By applying the degradation function, we obtain the LR image from the HR image. If we know the degradation function in advance, we can apply its inverse to the LR image to recover the HR image. Unfortunately we usually do not know the degradation function beforehand. The problem is thus ill-posed, and the quality of the SR result is limited.
DLSR solves this problem by learning image prior information from HR and/or LR example images, thereby improving the quality of the LR to HR transformation.
The key to DLSR succsss is the recent rapid development of deep convolutional neural networks (CNNs). Recent years have witnessed dramatic improvements in the design and training of CNN models used by Super-Resolution.
Upscaling can be achieved using different techniques, such as the aformentioned Nearest-Neighbor, Linear and Lanczos resampling methods. The group of images below demonstrates these different options.
First, the lower resolution input image to be be upscaled:
Then, the various methods can be applied. Click on the image below to get a closer look at each result, as well as the original image before it was downscaled.
The objective is to improve the quality of the LR image to approach the quality of the target, known as the ground truth. In this case, round truth is the original image which was downscaled to create the low-resolution image.
The standard approach to Super-Resolution using Deep Learning or Convolution Neural networks (CNNs) is to use a fully supervised approach where a low-resolution image is processed by a network comprising convolutional and up-sampling layers to produce a high-resolution image. This generated HR image is then matched against the original HR image using an appropriate loss function. This approach is commonly known as "paired setting" as it uses pairs of LR and corresponding HR images for training.

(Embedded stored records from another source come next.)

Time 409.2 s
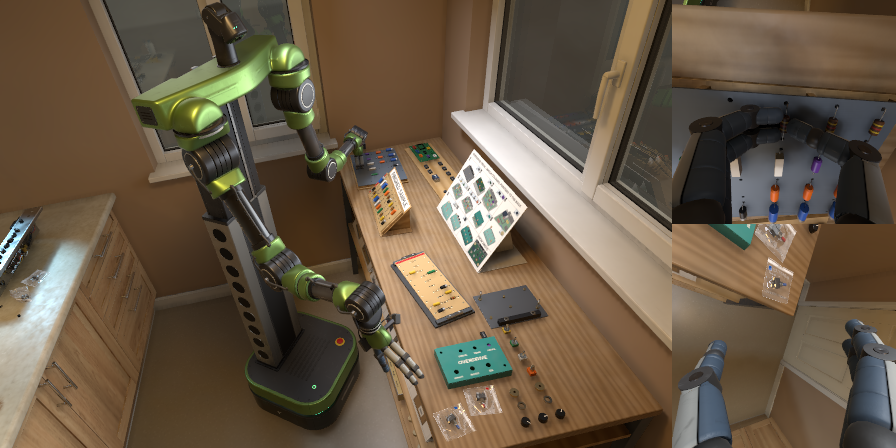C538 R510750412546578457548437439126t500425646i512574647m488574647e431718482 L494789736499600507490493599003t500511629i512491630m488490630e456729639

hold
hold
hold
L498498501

More recently, and following the introduction of generative adversarial networks (GANs), GANs are one of the most utilized machine-learning architectures for Super-Resolution.
In generative adversarial networks, two networks train and compete against each other, resulting in mutual learning. The first network, called the generator, generates high-resolution inputs and tries to fool the second network, the discriminator, into accepting these as true high-quality inputs. The discriminator output predicts if an input is a real high-quality image (similar to the training set) or if it's a fake or bad upscaled image.
The technical details considerably more complex but follow these general principles.
The following shows different examples of X4 upsampling using our trained Deep Learning Super Resolution model. You can click on each image to view its original size. We also list the output for Nearest Neighbour, Bi-linear and Lanczos' interpolation for comparison.
The model adds details to the sky and the signs. The hotel sign is is not 100% accurate, but compared with the other upscaling methods a huge improvement. Input, Nearest Neighbour, Bi-linear, Lanczos, Original.
Due to the complex lighting the output is not as sharp compared with the previous examples. Still the model was able to bring back details to the shirt and face. Input, Nearest Neighbour, Bi-linear, Lanczos, Original.
Since the model was trained on animation videos as well, the works on various contents. However, in our experiments a model trained on a specific content type showed even better results. Input, Nearest Neighbour, Bi-linear, Lanczos, Original.
Another animation example, compared with the other upscaling methods, our Super-Resolution model was able to add details to the background and objects in the foreground. Input, Nearest Neighbour, Bi-linear, Lanczos, Original.
For more examples: https://medel.pages.collabora.com/super-resolution-examples/.
Super Resolution is one of the areas where we can fortunately rely on an almost infinite supply of data (high-quality images and videos) which we can use to create a training set. By down-sampling the high-quality images we can create low resolution and high-resolution image pairs needed to train our model.
The low-resolution image is initially a copy of the ground truth image at half the dimensions. The low-resolution image is initially upscaled using a bi-linear transformation so that its dimensions match the target image, so that it is ready to serve as input for our model.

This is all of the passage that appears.